In R+J as in her previous work, Danes represents a transitory "femininity" that resonates with the teen female viewer's own physical and psychological maturation. This continued and continually transforming connection, further consolidated through Danes's growing professional filmography, has implications for the ways in which the female teen spectator imagines her own developing gender and sexual identities. The psychic interplay produced out of fan/star relations is at once "private" and "public" in that Danes's "private" persona and "public" cinematic representations of "femininity" affect how the female teen spectator imagines herself both publicly and privately. It also illuminates the potential fluidity involved in psychically and physically performing "femininity," to suggest that femininity is something that is constantly changing and subject to negotiation and renegotiation. On another level, as teen female viewers articulate their "private" imaginings of "femininity" in "public" on-line chat rooms and bodily inscription (and by this I mean changing one's hair color, dress, and make-up to create a physical likeness to the star), potentially political links between adolescent girls can be made that hold great empowering potential in relation to controlling and negotiating representations of femininity with whom they identify.

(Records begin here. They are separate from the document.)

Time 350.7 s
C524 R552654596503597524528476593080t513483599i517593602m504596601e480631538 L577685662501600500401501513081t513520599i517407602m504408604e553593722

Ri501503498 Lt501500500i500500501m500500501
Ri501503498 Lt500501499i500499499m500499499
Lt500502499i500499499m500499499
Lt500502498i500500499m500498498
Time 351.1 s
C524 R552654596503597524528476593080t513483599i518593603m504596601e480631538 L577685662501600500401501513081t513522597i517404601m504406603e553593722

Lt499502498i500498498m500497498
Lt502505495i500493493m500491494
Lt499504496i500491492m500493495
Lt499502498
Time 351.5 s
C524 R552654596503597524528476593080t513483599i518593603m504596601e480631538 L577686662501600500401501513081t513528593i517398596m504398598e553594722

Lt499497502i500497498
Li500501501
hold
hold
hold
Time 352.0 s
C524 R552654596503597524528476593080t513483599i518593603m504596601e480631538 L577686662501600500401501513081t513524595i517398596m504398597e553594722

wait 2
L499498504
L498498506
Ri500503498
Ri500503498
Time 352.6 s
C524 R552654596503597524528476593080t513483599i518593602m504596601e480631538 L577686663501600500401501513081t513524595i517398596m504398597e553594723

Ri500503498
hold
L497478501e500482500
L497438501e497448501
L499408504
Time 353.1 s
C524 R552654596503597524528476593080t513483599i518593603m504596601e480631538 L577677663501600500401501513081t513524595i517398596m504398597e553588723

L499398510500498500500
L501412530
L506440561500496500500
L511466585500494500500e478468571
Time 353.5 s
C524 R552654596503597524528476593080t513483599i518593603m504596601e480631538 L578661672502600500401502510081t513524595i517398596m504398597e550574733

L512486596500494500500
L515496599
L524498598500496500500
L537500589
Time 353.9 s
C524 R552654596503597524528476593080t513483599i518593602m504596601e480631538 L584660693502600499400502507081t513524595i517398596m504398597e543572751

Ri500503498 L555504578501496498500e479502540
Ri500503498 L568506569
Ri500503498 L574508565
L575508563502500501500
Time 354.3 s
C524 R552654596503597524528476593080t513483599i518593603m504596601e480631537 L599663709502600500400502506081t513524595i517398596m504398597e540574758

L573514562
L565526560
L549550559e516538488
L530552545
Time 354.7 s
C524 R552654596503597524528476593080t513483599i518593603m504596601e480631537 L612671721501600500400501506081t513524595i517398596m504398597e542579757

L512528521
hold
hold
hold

Baz Luhrmann's William Shakespeare's Romeo + Juliet (1996)

In his readings of popular Hollywood films, Richard Maltby argues that studios try to please as many audience members as possible, and that they endeavor to create multiple points of audience-appeal through such factors as genre, narrative, and stardom (Maltby 2003). In this context, the teen female viewer first attracted to Danes on the basis of her performance in MSCL may apprehend R+J as a "Claire Danes movie" rather than as Luhrmann's Shakespearean debut or as a Shakespearean film. If stardom can be considered as a competing mode of authorship, then Danes's teen female fan-following constructs her as an agent of signification, and an authentic site of meaning, through which it engages with Luhrmann's filmic text and Shakespeare's play.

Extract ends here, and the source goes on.